Les parlementaires, réunis en Assemblée Nationale, ont joué le rôle d’Assemblée Constituante, dont les membres auraient dû être élus par suffrage direct dans les élections de 2002, selon le pacte souscrit en septembre 2001 entre les 3 partis majoritaires.

Le président Fernández a opté pour la formule de l’Assemblée « qui révise la Constitution » , parce qu’il estime « traumatique et coûteuse » l’institution d’une Assemblée Constituante, selon les termes du pacte de septembre 2001.

Par la suite, pour faciliter le débat parlementaire sur le projet de l’Exécutif, le président Leonel Fernández Reyna du Pld et le leader de l’opposition (Prd) Miguel Vargas Maldonado ont conclu, en date du 14 mai 2009, un nouveau pacte dont les clauses ont été appliquées telles quelles (avec de légères modifications apportées après chaque révision) par la majorité des parlementaires de l’Assemblée.

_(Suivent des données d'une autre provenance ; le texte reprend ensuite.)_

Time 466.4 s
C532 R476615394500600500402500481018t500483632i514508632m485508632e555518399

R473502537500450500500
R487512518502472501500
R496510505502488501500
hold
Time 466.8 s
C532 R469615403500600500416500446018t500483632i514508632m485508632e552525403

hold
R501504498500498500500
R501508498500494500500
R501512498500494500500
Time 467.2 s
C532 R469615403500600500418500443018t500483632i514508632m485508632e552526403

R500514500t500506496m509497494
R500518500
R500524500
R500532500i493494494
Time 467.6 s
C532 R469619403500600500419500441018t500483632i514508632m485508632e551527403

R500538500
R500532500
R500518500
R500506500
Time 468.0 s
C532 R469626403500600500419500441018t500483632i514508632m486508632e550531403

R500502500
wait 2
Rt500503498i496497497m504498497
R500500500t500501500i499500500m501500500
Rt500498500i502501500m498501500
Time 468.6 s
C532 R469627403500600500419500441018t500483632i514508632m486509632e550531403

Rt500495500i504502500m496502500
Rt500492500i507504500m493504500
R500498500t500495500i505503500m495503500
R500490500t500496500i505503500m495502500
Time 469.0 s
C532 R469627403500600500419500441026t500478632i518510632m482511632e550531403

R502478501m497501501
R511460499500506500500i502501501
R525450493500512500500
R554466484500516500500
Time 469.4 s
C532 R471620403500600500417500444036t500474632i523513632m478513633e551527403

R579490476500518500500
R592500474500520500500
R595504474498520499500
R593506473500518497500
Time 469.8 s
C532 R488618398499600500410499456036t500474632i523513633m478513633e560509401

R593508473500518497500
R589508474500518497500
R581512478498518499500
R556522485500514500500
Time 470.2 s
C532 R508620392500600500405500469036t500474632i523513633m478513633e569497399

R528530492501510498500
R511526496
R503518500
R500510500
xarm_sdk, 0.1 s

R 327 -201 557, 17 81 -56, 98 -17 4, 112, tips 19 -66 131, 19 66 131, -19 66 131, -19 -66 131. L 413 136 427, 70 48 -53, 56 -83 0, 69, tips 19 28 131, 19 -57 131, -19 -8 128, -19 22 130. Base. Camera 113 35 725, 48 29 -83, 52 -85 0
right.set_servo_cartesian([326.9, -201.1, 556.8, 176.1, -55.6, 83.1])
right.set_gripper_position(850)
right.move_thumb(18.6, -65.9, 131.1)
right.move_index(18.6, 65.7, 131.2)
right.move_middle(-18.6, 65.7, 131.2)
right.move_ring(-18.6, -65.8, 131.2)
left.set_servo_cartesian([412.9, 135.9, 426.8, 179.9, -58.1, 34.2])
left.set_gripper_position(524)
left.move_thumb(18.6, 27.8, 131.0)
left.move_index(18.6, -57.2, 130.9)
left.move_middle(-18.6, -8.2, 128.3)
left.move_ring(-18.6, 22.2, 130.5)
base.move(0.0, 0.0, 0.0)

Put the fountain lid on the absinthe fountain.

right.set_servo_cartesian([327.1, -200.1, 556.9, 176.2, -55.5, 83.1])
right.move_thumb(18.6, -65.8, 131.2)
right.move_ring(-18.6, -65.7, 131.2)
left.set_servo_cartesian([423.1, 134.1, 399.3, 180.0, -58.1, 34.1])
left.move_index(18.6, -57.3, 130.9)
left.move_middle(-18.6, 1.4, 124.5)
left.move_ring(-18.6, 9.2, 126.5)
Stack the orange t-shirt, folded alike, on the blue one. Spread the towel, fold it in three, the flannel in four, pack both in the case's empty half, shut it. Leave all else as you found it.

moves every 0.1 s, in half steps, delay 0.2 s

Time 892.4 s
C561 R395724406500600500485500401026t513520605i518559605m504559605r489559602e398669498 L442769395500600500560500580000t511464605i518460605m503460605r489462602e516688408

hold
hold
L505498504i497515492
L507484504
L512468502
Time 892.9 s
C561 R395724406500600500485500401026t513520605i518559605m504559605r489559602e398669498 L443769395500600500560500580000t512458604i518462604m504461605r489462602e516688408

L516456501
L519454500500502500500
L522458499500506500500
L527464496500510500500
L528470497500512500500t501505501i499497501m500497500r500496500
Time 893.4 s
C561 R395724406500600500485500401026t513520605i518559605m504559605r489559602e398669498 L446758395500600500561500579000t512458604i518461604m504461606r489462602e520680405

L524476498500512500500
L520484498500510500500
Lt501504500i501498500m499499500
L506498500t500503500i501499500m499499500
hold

Alors que l’Assemblée des parlementaires a déjà procédé à deux révisions du projet constitutionnel, plusieurs voix s’élèvent pour demander une nouvelle révision, tandis que d’autres exigent de l’Administration Fernández et de l’Assemblée nationale de surseoir à la promulgation de la Nouvelle constitution. [wel rc apr 16/10/2009 1 :00]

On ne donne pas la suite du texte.